Life is hard… Being Stupid just makes it harder. And I am not referring to someone’s intelligence, I am referring to choices people make in their own lives. I can go right down the list; it can be as personal as the one you fall in love with, to the the people you choose to surround yourself with and it can be referring to the way we handle our finances, or the way we handle our attiude in our daily life. If we gossip or take the higher road and just plain don’t.
Being stupid can be done behind closed doors or it can be done right in the open. On the highways or in line at the store. Have you ever heard yourself say something that you wish you could suck back inside? Or have you ever let something eat at you until you have let it take over your whole day?
Stuff happens to all of us. Job stuff, personal stuff, family stuff, financial stuff, and the way we decide to handle different situations is our choice. Just like over eating or consuming too much alcohol, we have the choice every minute of every day.
A few years ago, we lost our store in an earthquake. That was one shining example of being out of control or when I lost my last baby. That was out of control. But what comes after it… is our choice. I have been going through some life changing things lately and made some real stupid moves that I dearly regret, and yet am learning about me through it all. I watch as other people make some pretty dumb choices… and someday, hope that my lessons I am learning, my story, may help others not be as stupid as I have been. But I stand by my quote of the day… Life is hard and being stupid doesn’t make it any easier!

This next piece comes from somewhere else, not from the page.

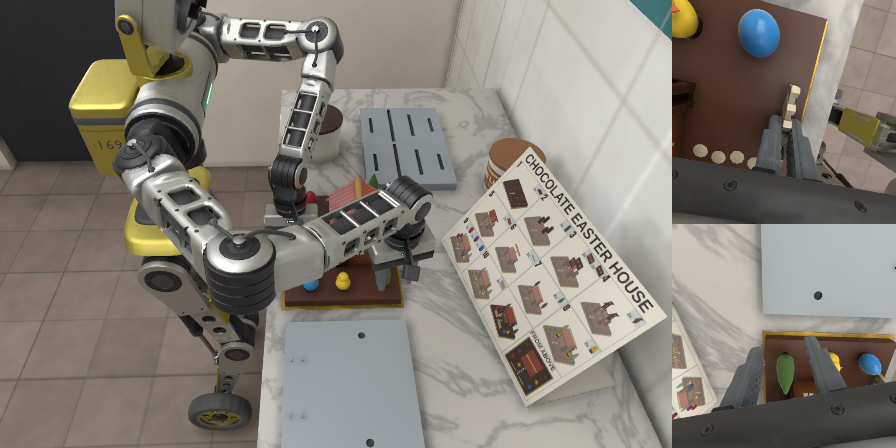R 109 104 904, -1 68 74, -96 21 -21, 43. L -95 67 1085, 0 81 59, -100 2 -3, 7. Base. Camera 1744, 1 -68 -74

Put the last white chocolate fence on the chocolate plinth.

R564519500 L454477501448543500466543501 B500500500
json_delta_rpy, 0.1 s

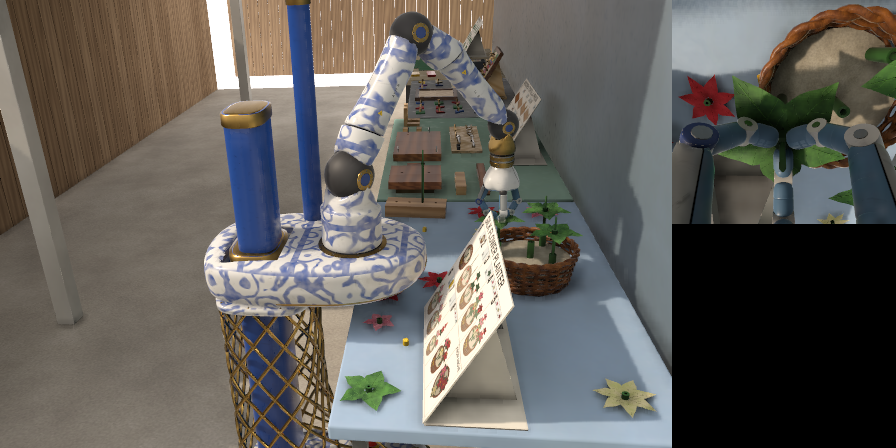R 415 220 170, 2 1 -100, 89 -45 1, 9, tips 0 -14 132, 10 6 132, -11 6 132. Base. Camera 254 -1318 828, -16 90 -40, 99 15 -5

My last car was a stick shift. My husband predicted that I would be sorry that I got it. But with just a year of payments left on it, I am still loving it. I wanted a sun roof too but that’s okay. I walked past a convertable the other day and my heart skipped a beat. Forget the sunroof! I know what I want next! Smile… and sigh… because I know that is not what I really want. What I really want is my youth back!
I remember once when I was about twenty. My friend’s dad had bought an old refurbished T-bird convertable. He wanted to take me for a spin in his classic car to show it off to me. With a “Kenny Nolan” tape playing in the tape deck we whipped around the hills of Palos Verdes. I remember thinking… he is having an affair. His wife was sick and had not been a wife to him for years. It turned out that I was right. I got some of their furniture out of that divorce for my first little apartment. It was very sad.
I remember thinking how old he was and marvling at the fact that he was listening to songs about new love and feeling that it was all very “creepy” at the time. I look back now and have to laugh. He was younger than I am now and that memory has come back to hit me smack in the face. As I find myself in a legitimate Mid Life Crisis of my own. I am officially grieving my youth. (I had a 1972 FIAT when I was 18)
Recently I have had the opportunity to go down memory lane with an old friend. And it has felt good. To lose myself in the fantasy of the past and what could have been to help numb the reality of today where all those dreams I had to look forward to were lost like that classic little white T-bird. I play my own love songs now and mourn for something more than just an old love but for the girl I was so many decades ago, driving around the hills of Palos Verdes feeling sorry for the old man in the driver’s seat.